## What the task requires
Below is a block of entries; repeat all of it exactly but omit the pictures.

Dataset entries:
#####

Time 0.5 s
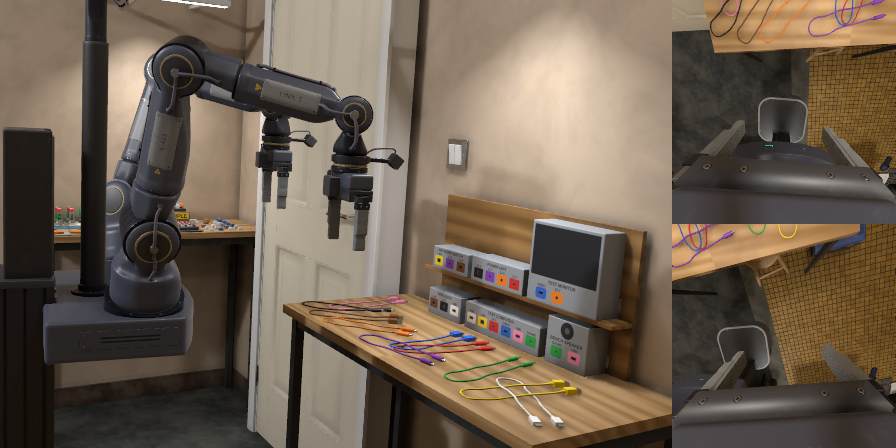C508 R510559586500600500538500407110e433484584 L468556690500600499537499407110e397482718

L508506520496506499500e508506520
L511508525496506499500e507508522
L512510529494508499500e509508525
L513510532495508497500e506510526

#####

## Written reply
Time 0.5 s
C508 R510559586500600500538500407110e433484584 L468556690500600499537499407110e397482718

L508506520496506499500e508506520
L511508525496506499500e507508522
L512510529494508499500e509508525
L513510532495508497500e506510526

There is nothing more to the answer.